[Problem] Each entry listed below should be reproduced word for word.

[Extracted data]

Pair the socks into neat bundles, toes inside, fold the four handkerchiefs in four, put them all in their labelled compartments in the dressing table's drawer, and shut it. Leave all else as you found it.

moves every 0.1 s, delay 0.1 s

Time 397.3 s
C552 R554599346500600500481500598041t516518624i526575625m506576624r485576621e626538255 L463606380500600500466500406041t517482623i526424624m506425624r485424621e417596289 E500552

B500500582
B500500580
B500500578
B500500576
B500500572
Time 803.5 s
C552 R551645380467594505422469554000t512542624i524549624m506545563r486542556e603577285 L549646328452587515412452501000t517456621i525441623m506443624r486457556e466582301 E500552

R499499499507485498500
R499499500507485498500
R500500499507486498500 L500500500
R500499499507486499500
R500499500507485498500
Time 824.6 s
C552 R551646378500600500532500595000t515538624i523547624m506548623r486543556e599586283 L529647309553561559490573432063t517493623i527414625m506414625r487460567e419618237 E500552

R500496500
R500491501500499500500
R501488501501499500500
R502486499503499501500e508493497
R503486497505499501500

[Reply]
Pair the socks into neat bundles, toes inside, fold the four handkerchiefs in four, put them all in their labelled compartments in the dressing table's drawer, and shut it. Leave all else as you found it.

moves every 0.1 s, delay 0.1 s

Time 397.3 s
C552 R554599346500600500481500598041t516518624i526575625m506576624r485576621e626538255 L463606380500600500466500406041t517482623i526424624m506425624r485424621e417596289 E500552

B500500582
B500500580
B500500578
B500500576
B500500572
Time 803.5 s
C552 R551645380467594505422469554000t512542624i524549624m506545563r486542556e603577285 L549646328452587515412452501000t517456621i525441623m506443624r486457556e466582301 E500552

R499499499507485498500
R499499500507485498500
R500500499507486498500 L500500500
R500499499507486499500
R500499500507485498500
Time 824.6 s
C552 R551646378500600500532500595000t515538624i523547624m506548623r486543556e599586283 L529647309553561559490573432063t517493623i527414625m506414625r487460567e419618237 E500552

R500496500
R500491501500499500500
R501488501501499500500
R502486499503499501500e508493497
R503486497505499501500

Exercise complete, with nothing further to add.